Tiger Wood’s heroic and brilliant win on one leg (rather like Ben Hogan’s victories after his horrific car crash) have set sports writers away on naming their 10 best athletes of all time.

Here’s the Wellington Dompost’s Fred Woodcock’s list:

1. Muhammed Ali: ‘widely regarded as the sportsman of the 20th century’
2. Carl Lewis:’the best track and field athlete’
3. Pele: ‘widely regarded as the best footballer of all time’
4. Michael Jordan: ‘highest scoring average in the NBL’
5. Tiger Woods: ‘will undoubtedly eclipse any major records he currently doesn’t have’
6. Mark Spitz: ‘remains the only Olympian to win both a gold medal in every individual event he entered in a given year, and to set a world record in each event’
7. Haile Gebrsellaise: ‘two Olympic gold medals, eight world championships, and 25 word records’
8. Eddie Merckx: ‘the most successful and best all-round cyclist’
9. Don Bradman: ‘regarded as the best batsman to grace the game’
10. Rod Laver: ‘won 11 grand slams, including all four tournaments in the same calendar year twice.’

This seems like a good list to me, although I would dispute some of the placings.

The SMH also published an interesting article by Greg Baum on his 10 best:

Muhammed Ali; Pele; Lance Armstrong; Don Bradman; Jack Nicklaus; Roger Federer; Jesse Owens; Michael Schumacker; Mark Spitz; Michael Jordan.

The lists have five of the same athletes: Ali, Pele, Bradman, Spitz and Michael Jordan.

Baum prefers Federer as his tennis player over Laver. I’d support Laver on this one.

His two grand slams indicate that he was better on all surfaces than Federer, though both players won 80 per cent of all their matches.

Nicklaus over Woods?

I think we should wait until Woods’ career is finished until he is elevated above Nicklaus.
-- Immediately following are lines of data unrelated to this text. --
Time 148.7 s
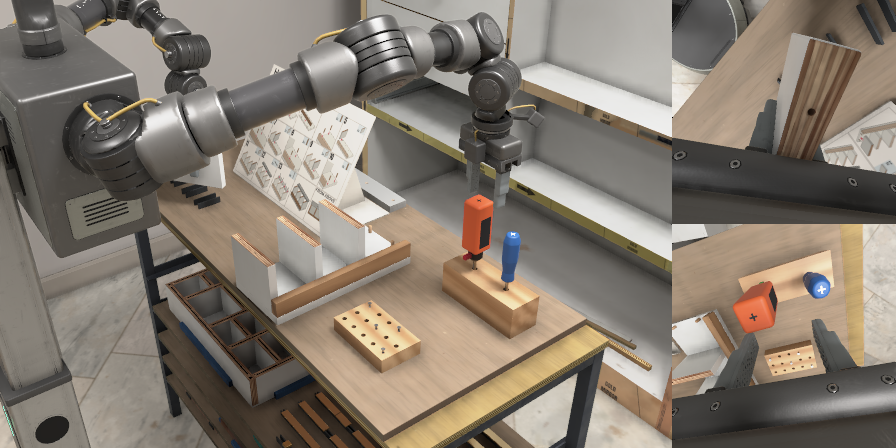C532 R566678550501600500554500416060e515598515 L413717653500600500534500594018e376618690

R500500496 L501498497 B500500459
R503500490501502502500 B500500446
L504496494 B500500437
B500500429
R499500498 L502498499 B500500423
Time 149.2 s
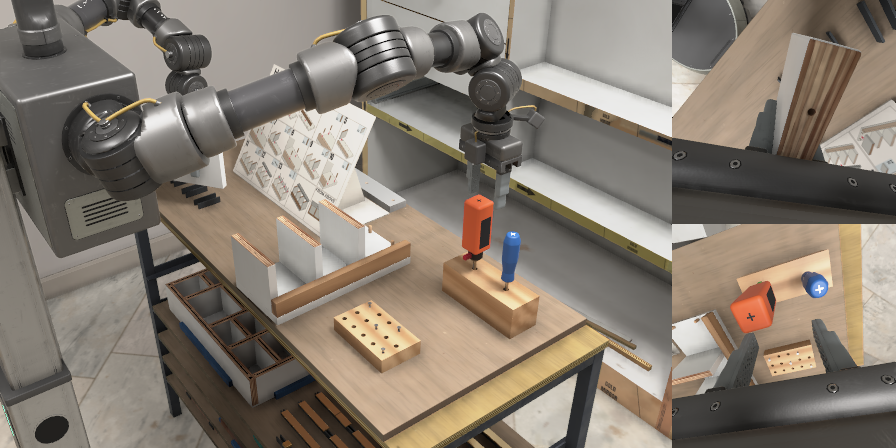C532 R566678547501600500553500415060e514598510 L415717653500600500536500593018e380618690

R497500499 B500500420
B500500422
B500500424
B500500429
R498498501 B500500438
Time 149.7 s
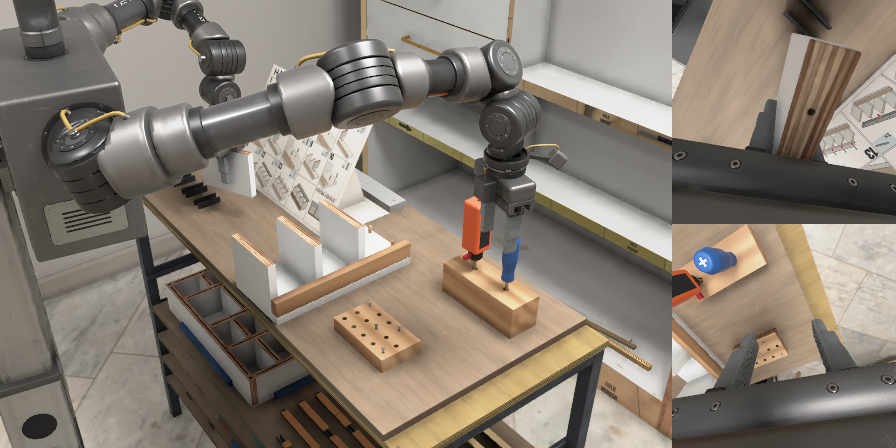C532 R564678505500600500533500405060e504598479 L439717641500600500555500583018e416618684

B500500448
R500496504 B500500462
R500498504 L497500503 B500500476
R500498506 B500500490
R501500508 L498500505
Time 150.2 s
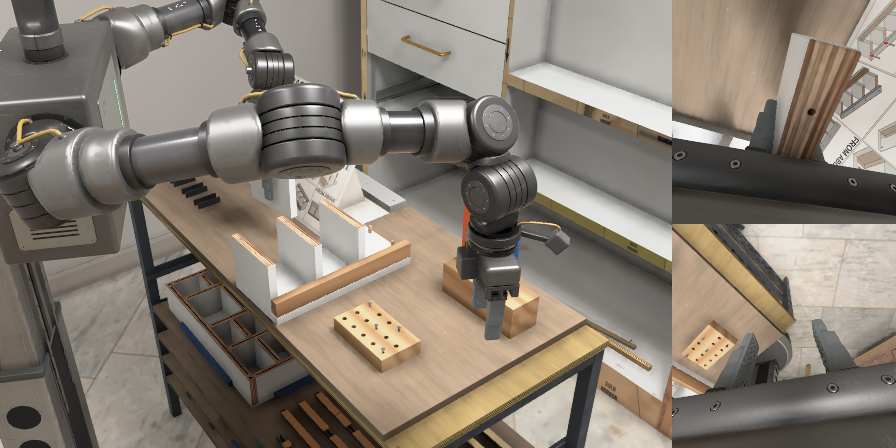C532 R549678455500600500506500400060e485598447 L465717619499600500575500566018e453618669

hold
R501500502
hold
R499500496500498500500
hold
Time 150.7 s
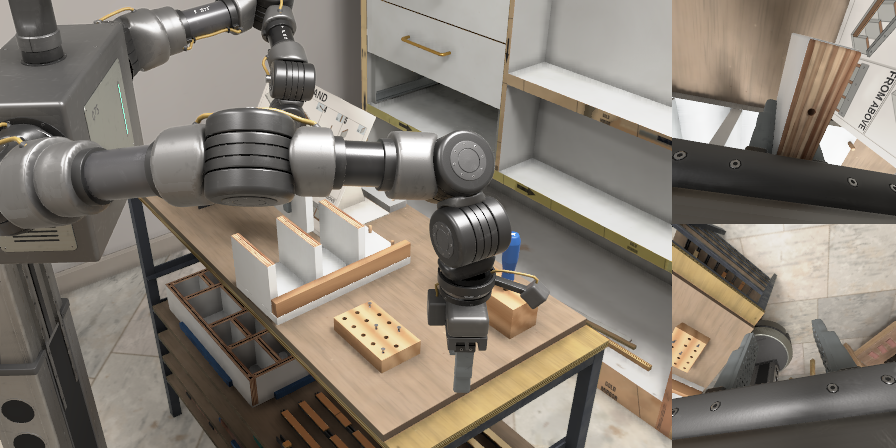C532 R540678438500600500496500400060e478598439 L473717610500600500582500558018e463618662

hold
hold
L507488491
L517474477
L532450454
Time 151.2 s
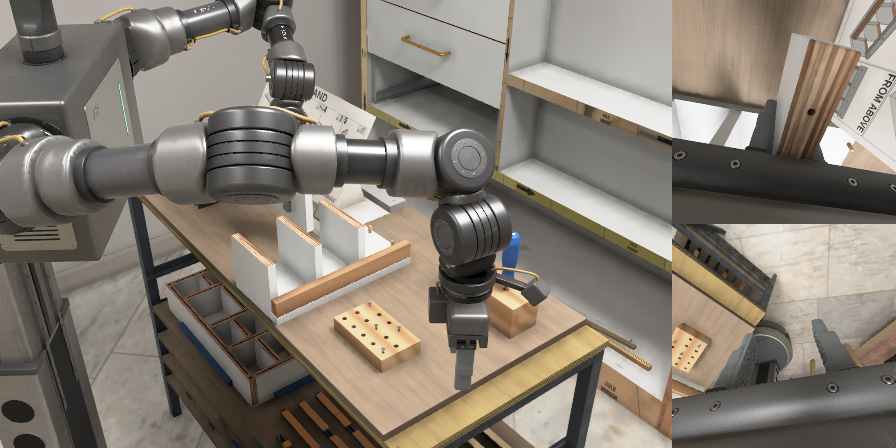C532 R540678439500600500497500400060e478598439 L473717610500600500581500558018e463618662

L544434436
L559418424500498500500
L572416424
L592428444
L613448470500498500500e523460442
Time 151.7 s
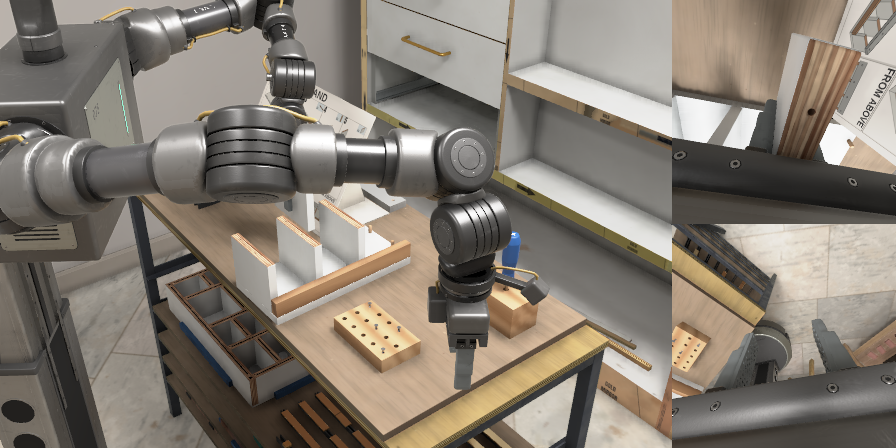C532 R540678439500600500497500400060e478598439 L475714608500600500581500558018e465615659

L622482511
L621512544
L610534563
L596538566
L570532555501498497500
This will happen.

Woods wins 28 per cent of the gold tournaments he enters, a phenomenal Bradman-like ratio given the fact that a golfer has to defeat everyone in the tournament, unlike, say, a tennis player who defeats only eight or so opponents to win a tournament.

Nicklaus won 12 per cent of his tournaments.

And to put these statistics into a context, Baum points out that Greg Norman won six per cent of his tournaments.

Jesse Owens over Carl Lewis?

Both were sprinters and long jump champions. Lewis won ten Olympic gold medals between 1984 and 1996. Jesse Owens won four gold medals at the only Olympics he ran at.

My inclination is for Jesse Owens for reasons purely of nostalgia for the Olympics before intensive coaching and drug-taking.

Eddie Merchx or Lance Armstrong?

The issue here seems to be specialisation (seven successive Tour de France’s for Armstrong) against all-round riding (in 1974 Merchx won cycling’s Triple Crown)

Greg Baum also throws up the names of squash’s Jahangir Khan (555 unbeaten matches in a row) and Heather Mackay (unbeaten in a 19-year career).

And Walter Lindrum, also unbeaten in 21 years and one of the few athletes whose extreme skill forced significant changes in the rules of his sport.

And finally, Baum reckons that Bradman is the greatest of the greats.

I would think that it is difficult to go past this assessment. Bradman’s average in Tests of 99.94 is more than 30 runs more than the next best, which includes Michael Hussey whose average is coming down from the 70s to the lower 60s as he plays more Tests.

It would be interesting to hear what readers of The Roar think about these best athletes lists.